Netflix’s latest romcom exists solely for Noah Centineo, and maybe that’s enough.

The Perfect Date pretends to be something bold, new and different with a shiny, original premise. It’s about high school senior Brooks Rattigan — yes that’s his real name — who’s strapped for cash, so he creates an app called The Stand-In where he does just that. Women of all ages hire him to be a date for a variety of different occasions.

He goes from pretending to be a cowboy one day to an art connoisseur the next. And this is all so he can save up money to attend his dream school, Yale. Now this is all very fine and well, but this isn’t actually the plot of Netflix’s latest romantic comedy, which seem to be churning out by the month at this point.

Noah Centineo originally broke out with the widely popular To All the Boys I Loved Before, a charming movie about a guy who pretends to be a boyfriend. We won’t talk about Sierra Burgess Is a Loser to jump to The Perfect Date, where Noah Centineo plays a guy who pretends to be a boyfriend.

It all starts when Brooks is set up as a date for Celia Lieberman (Laura Marano) to attend a dance, and they pretend to be together. She remains reluctant the entire time, but they strike up the start to a fun but prickly friendship regardless. Later, at a party, they plan their big public break-up in order for each of them to get with their respective love interests.

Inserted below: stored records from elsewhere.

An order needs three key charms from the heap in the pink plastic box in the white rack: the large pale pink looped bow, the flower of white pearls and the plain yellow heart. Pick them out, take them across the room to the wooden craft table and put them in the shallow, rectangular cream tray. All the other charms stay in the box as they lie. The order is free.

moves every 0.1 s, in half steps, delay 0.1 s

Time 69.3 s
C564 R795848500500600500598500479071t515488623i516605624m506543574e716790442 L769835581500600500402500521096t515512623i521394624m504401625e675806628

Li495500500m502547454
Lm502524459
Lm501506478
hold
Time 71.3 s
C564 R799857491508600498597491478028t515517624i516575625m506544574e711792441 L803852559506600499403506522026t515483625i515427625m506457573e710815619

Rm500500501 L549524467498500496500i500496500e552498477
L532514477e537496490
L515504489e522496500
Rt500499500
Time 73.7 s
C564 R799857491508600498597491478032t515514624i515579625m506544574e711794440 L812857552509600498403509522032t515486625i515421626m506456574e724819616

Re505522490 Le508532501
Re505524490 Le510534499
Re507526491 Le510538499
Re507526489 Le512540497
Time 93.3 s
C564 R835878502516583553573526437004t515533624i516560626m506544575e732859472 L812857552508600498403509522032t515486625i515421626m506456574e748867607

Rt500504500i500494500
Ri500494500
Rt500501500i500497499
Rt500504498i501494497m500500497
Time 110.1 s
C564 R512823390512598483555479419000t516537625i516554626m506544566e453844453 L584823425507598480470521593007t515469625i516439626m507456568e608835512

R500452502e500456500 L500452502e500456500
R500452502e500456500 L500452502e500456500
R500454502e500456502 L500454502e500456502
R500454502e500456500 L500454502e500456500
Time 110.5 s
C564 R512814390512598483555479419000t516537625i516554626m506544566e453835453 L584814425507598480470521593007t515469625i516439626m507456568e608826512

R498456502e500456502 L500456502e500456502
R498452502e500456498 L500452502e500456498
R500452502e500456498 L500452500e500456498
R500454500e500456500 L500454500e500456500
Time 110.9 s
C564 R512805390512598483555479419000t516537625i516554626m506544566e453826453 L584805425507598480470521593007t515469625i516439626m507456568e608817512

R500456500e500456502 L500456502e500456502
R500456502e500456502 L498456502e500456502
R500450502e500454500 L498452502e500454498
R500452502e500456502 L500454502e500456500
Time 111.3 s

Of course, we know how this goes…potential love interests fall to the wayside, and those who are actually meant to be together are thrust together in the end. The Perfect Date, however, desperately wants you to believe the movie isn’t as simple as that. Brooks has an app, after all! An app where he goes on dates with women, lying about who he is and through that, learns he’s been lying to himself this whole time about what he truly wants!

The movie slides in a message about wealth and privilege with the conversation of college admissions gets swirled around. Brooks’ ultimate goal is Yale instead of attending UCONN like his dad wants. Taking place in this east coast Ivy League incubator, Brooks and Celia and their classmates are surrounded by pressures of money and status. But the realization that a public university is good enough after all comes a little cheap.

There’s a scene at a party where Celia cracks open a pint of vanilla ice cream and admits that, yes, the flavor might appear boring, but there’s a lot of nuance going on beneath the surface. She could also be describing what this movie wants to be.

A conversation about being true to yourself, keeping up appearances for the sake of status and realizing that, at just 18 years old, you don’t have to have your entire life plan figured out, all of this is, admittedly, roiling beneath the surface of this romcom.

But, of course, the movie sidesteps all that, and even sidesteps its own clever premise of Brooks’ dating app idea to make it a footnote to a more conventional story about the odd couple who becomes the couple. We know where it’s going from the minute it begins, but we also knew that about To All the Boys I’ve Loved Before. However, that movie was more successfully able to bob and weave away from our expectations and escape the tropes of the genre.

But, then there’s Noah Centineo. Netflix was smart to hold on to him with a vice grip and throw him as the leading man of their next romcom. He’s very easy on the eyes, and he has a smarmy swagger that in any other context would probably be grating, but he makes it work for himself so well.

It’s actually surprising he’s been typecast as the romantic lead because he has the look and vibe of an actor who could really dig into playing a villain or a bully, and he’d probably kill at it. That’s not the case, though, and we have him as our charming, handsome but also down-to-earth and awkward romantic lead. And we can thank Netflix for that.

Let’s say we were to transport back to nearly a decade ago to something like Easy A, the big screen romcom that gave Emma Stone her breakout. Noah Centineo probably could’ve done a similar breaking out. The Perfect Date, if it was a better movie, of course, could’ve been his Easy A.

It’s time to get Noah Centineo’s big puppy dog eyes on the big screen. And we’re in luck because he’ll be starring as Langston in the new sequel/reboot of Charlie’s Angels, directed by Elizabeth Banks. I’ll be ready.